More Reading, More Cynicism


I’ve been taking the train into the city to my company’s alternate set of offices one day a week for the past month or so, and The hour ride each way has given me back time to leisure read.  I love to read, but am usually too busy or to tired during the week to read at night.  I’ve read two books in the past few weeks.  The first was The Center Cannot Hold: My Journey Through Madness by Elyn Saks, a law professor’s memoir of living through the onset and treatment of schizophrenia.  The second was Shut Up About Your Perfect Kid, a humorous book by Gina Gallagher and Patricia Konjoian, two sisters raising “imperfect” kids with Asperger’s and Bipolar Disorder respectively.

Ms.
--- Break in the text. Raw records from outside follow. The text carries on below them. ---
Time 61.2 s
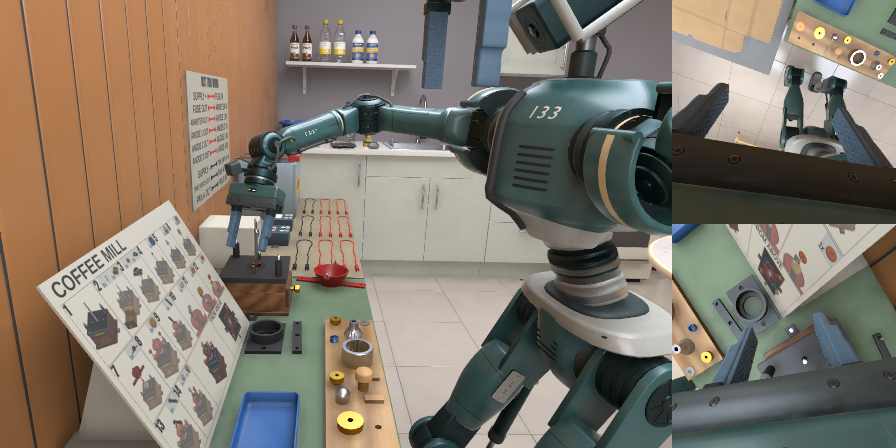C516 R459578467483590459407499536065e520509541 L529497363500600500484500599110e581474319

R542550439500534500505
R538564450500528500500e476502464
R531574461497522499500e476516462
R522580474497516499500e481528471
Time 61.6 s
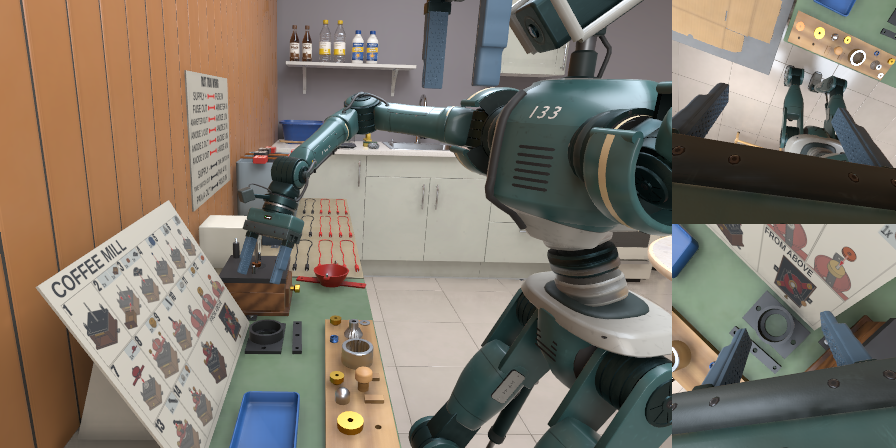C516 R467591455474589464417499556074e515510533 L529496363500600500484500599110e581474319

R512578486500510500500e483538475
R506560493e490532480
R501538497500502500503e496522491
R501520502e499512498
Saks book was terrifying, in a few ways.  One, she talks about having symptoms of anxiety and “flashes” of psychosis back to the age of 8, anorexia as a young teen, and experimentation with and treatment for use of street drugs in high school, but doesn’t feel her issues really started until she was in college.  Two, she describes psychiatric hospitals as either being largely places to be babysat, or sadistic torture chambers.  We’ve seen our share of sub-par hospitals, to be sure, and her story spans several decades, but there’s no way anyone who truly needs the intense treatment hospitalization can provide would never consider it after her descriptions.  Third, she spends the bulk of the last third of the book trying to get OFF meds, only to fall back into full-blown psychosis every single time.  Sure, there’s lip service near the end about how she’s dependent on meds and how they keep her psychosis at bay, but 60+ pages about how taking meds makes her a “failure” vs 2 about how she learned she needs to stay on meds is, in my opinion, a bit irresponsible.  Plus, as she points out in just one sentence in her book, she’s an anomaly in that she has a very high level of intellect and was able to not only get her bachelor’s degree, but a master’s degree at Oxford, and a law degree at Yale – really, really, really unusual for someone with the level of psychosis she describes in her book.  Her book depressed me, instead of giving me hope.

Shut Up was the complete opposite.  Hardly terrifying, it’s laced with humorous quips and one-liners about dealing with “the system,” the neighborhood, and schools, doctors, and other “professionals” when raising an “imperfect” child.  I enjoyed the humor of it. but, frankly, without the humor of it it would be pretty useless to me.  The advice the sisters share about IEP meetings, doctors, therapists, and self-care are so incredibly entry-level basic that I feel safe in saying that the parents reading their book already know all of the how-to content backwards and forwards.  I would have enjoyed the book more if it was all Erma Bombeck.  I could get the rest of the content on Wrightslaw, CABF, and Autism Speaks websites.

So, now I’m cranky and cynical, and that wasn’t what I hoped my recreational reading would provide.  According to my August reading, Tim will only be able to have some assemblage of a normal life if he’s a super genius.  There’s no new advice or resources out there for parents like me.  Psychosis comorbid with some other type of learning or developmental disorder is common, but sentences us to a life of caring for a child forever, without any type of independence. Even in Gina and Patty’s book, their daughters are graduating high school at 18 and considering colleges.  I don’t mean to play the, “my kid’s more of a severe headcase than yours,” card, but it makes me think there might be a market for a book entitled, “Shut Up About Your Only Partially Damaged Kid.”